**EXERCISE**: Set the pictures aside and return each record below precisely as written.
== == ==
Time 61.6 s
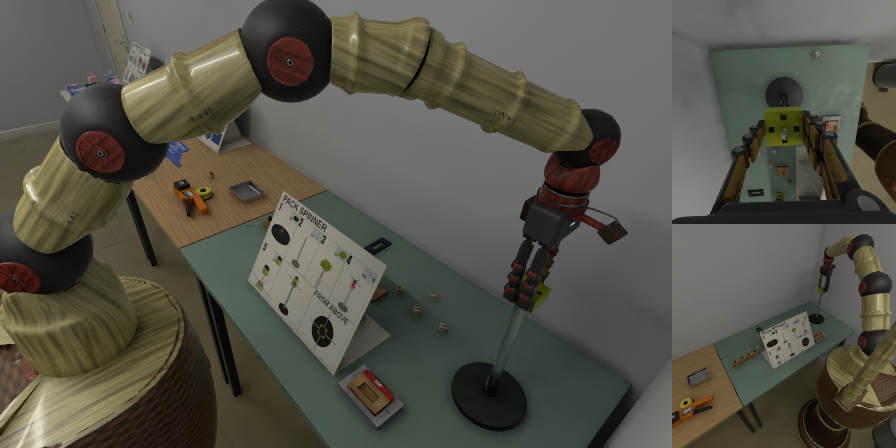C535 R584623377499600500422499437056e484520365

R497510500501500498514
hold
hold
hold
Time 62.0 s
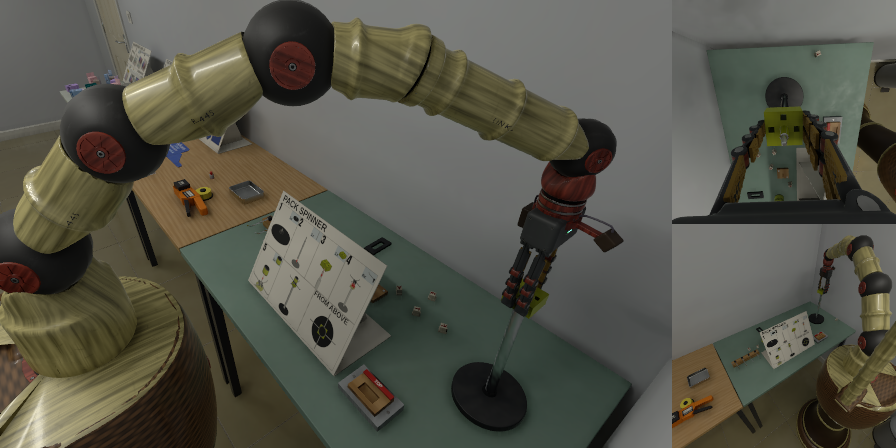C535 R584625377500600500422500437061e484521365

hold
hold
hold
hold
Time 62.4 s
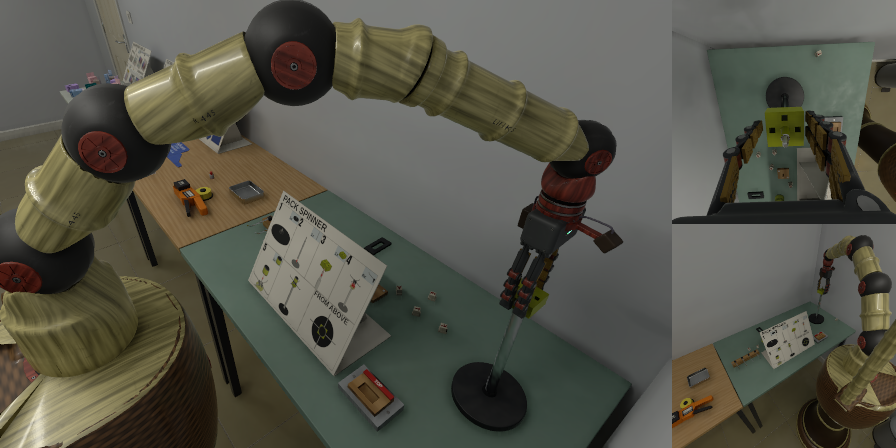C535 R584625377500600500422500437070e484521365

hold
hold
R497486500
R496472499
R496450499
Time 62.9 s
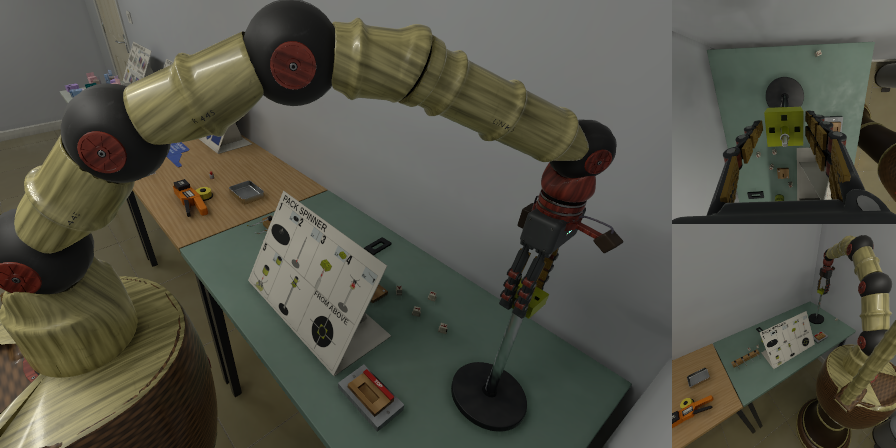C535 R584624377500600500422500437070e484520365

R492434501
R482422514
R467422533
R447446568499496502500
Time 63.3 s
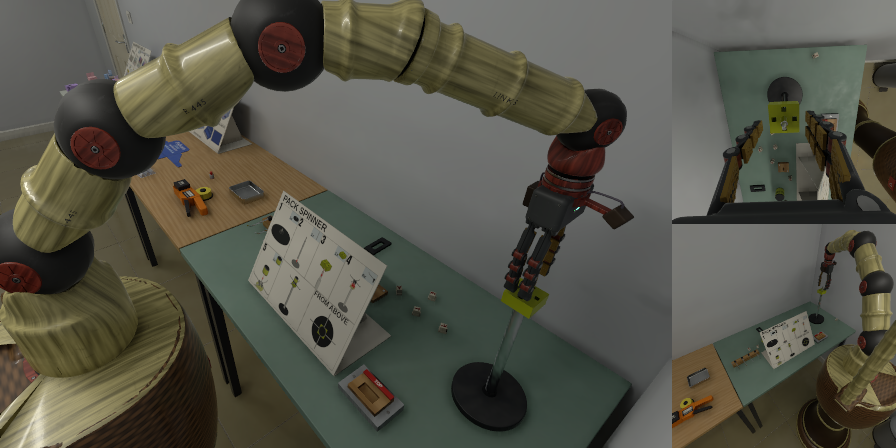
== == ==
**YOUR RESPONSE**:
Time 61.6 s
C535 R584623377499600500422499437056e484520365

R497510500501500498514
hold
hold
hold
Time 62.0 s
C535 R584625377500600500422500437061e484521365

hold
hold
hold
hold
Time 62.4 s
C535 R584625377500600500422500437070e484521365

hold
hold
R497486500
R496472499
R496450499
Time 62.9 s
C535 R584624377500600500422500437070e484520365

R492434501
R482422514
R467422533
R447446568499496502500
Time 63.3 s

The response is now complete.